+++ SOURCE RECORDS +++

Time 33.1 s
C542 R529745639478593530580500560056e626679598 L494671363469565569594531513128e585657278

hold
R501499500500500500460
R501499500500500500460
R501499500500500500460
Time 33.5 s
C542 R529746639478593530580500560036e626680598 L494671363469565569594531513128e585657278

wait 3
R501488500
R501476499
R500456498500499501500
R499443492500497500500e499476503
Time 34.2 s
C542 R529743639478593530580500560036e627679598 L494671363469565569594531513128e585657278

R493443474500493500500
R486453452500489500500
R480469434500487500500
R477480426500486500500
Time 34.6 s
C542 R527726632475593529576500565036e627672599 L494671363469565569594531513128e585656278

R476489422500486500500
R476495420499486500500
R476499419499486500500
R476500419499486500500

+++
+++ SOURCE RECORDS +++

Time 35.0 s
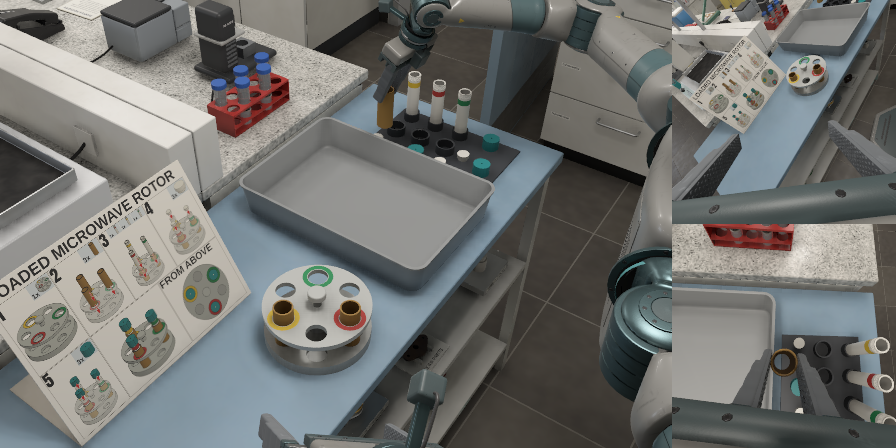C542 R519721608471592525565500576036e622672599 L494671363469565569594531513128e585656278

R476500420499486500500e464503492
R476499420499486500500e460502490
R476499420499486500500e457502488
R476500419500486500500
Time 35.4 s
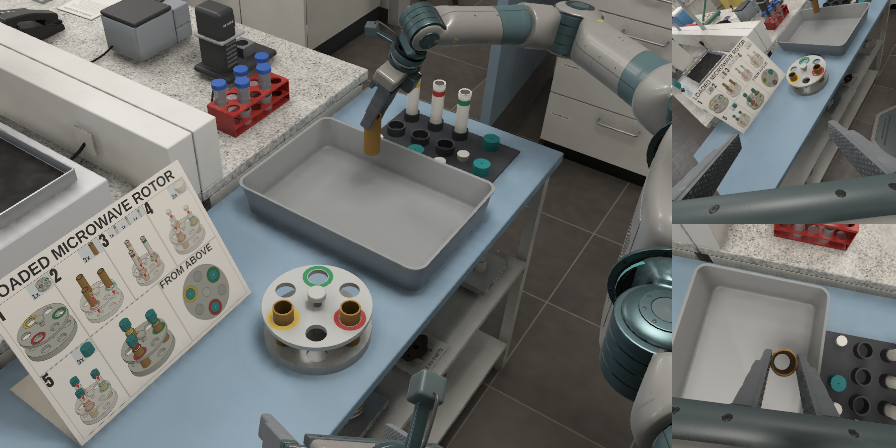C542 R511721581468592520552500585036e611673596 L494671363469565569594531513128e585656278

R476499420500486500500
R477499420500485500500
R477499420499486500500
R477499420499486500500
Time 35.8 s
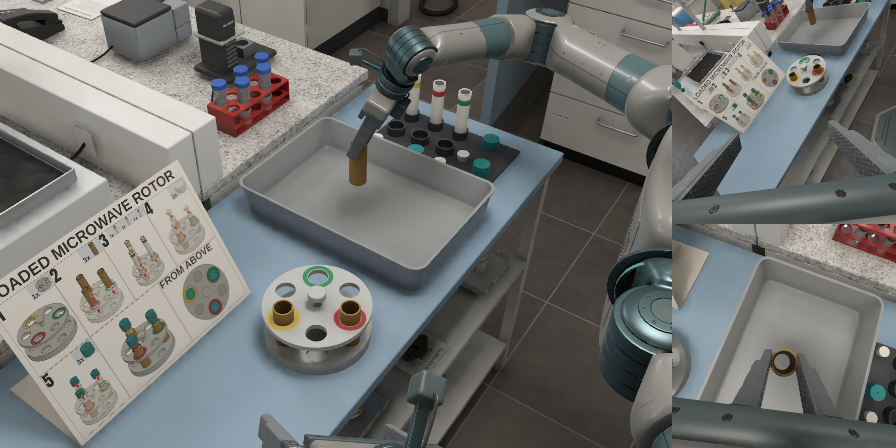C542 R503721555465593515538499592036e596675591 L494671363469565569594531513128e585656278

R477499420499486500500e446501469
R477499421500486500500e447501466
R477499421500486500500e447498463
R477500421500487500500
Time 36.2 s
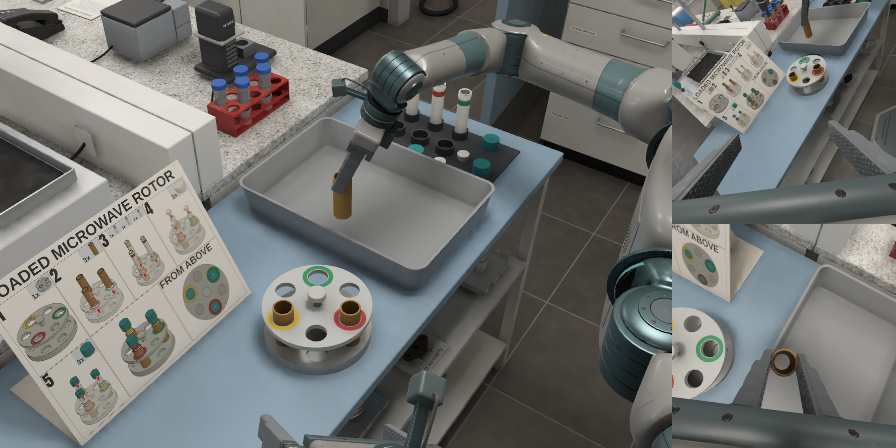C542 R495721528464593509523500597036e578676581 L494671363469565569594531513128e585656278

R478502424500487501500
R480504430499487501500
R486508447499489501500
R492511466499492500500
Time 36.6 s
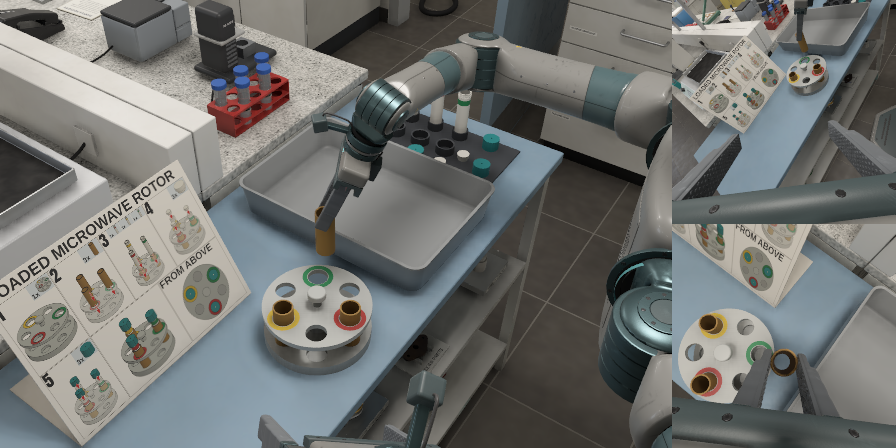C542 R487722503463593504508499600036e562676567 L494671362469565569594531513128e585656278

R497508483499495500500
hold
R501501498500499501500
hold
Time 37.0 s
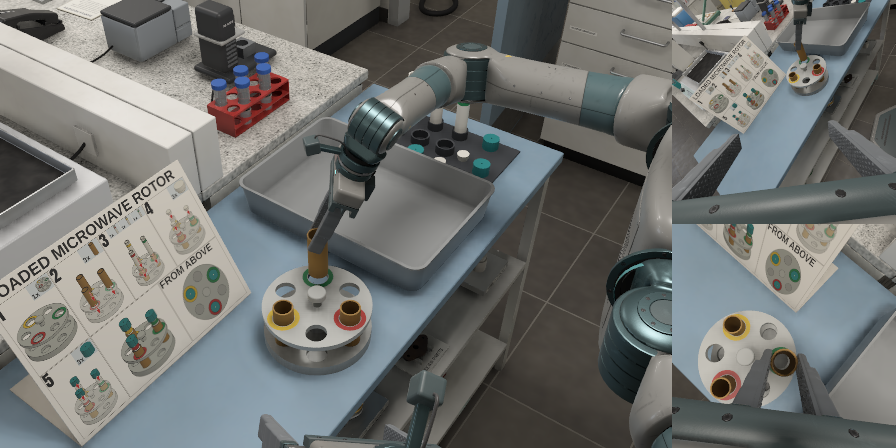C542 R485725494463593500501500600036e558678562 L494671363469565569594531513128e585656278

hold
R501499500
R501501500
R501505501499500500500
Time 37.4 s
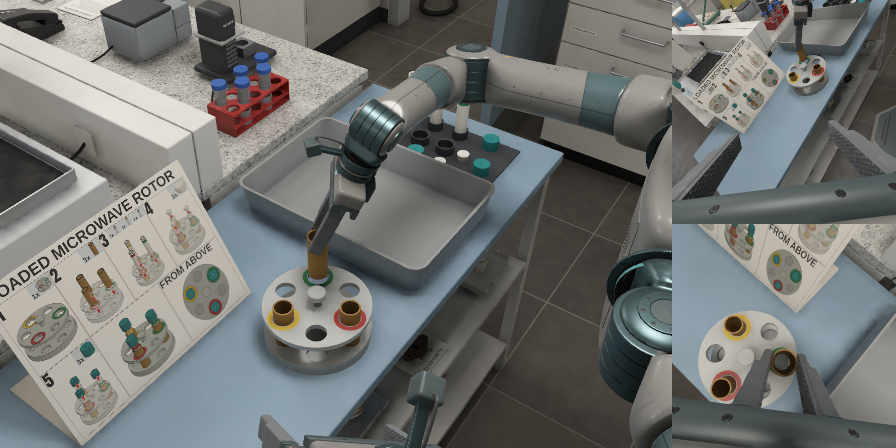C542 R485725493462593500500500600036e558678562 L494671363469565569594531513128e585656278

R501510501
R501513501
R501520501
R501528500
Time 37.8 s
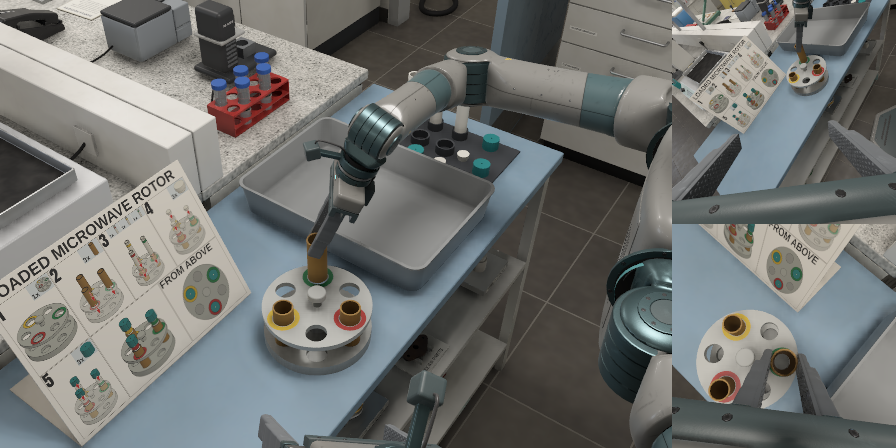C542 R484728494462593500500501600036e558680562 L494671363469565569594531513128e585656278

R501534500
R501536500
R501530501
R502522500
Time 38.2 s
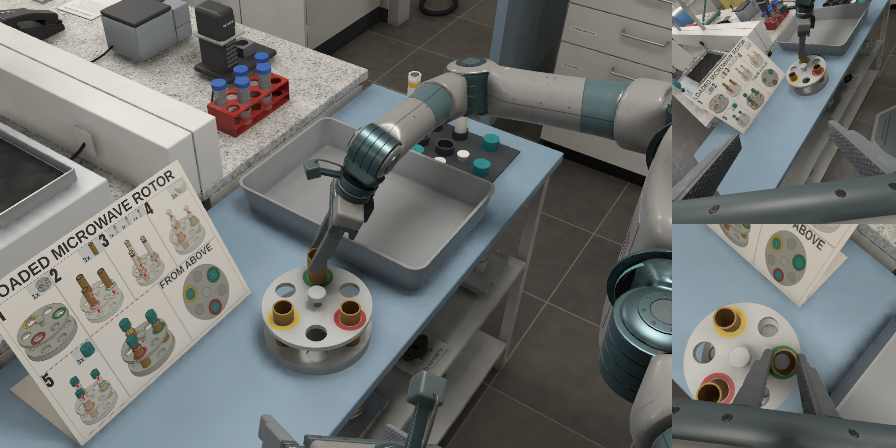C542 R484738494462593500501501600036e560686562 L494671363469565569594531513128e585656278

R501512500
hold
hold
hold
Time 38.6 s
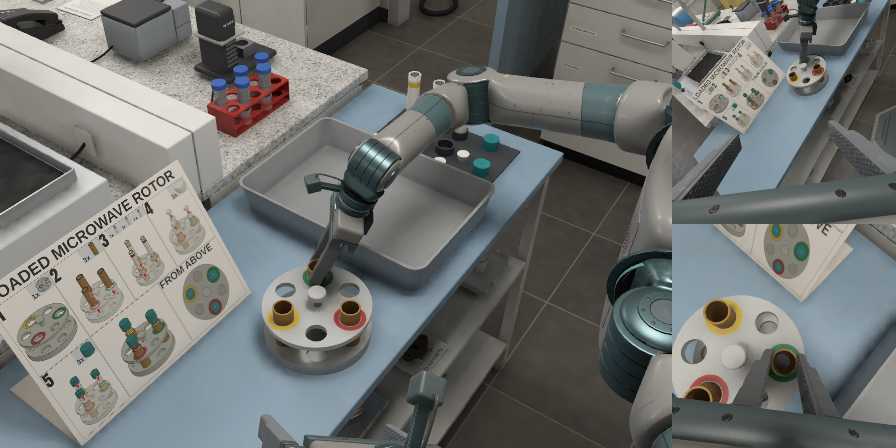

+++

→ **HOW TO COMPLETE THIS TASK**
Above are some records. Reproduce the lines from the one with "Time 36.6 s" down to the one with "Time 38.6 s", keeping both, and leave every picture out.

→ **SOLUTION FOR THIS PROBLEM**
Time 36.6 s
C542 R487722503463593504508499600036e562676567 L494671362469565569594531513128e585656278

R497508483499495500500
hold
R501501498500499501500
hold
Time 37.0 s
C542 R485725494463593500501500600036e558678562 L494671363469565569594531513128e585656278

hold
R501499500
R501501500
R501505501499500500500
Time 37.4 s
C542 R485725493462593500500500600036e558678562 L494671363469565569594531513128e585656278

R501510501
R501513501
R501520501
R501528500
Time 37.8 s
C542 R484728494462593500500501600036e558680562 L494671363469565569594531513128e585656278

R501534500
R501536500
R501530501
R502522500
Time 38.2 s
C542 R484738494462593500501501600036e560686562 L494671363469565569594531513128e585656278

R501512500
hold
hold
hold
Time 38.6 s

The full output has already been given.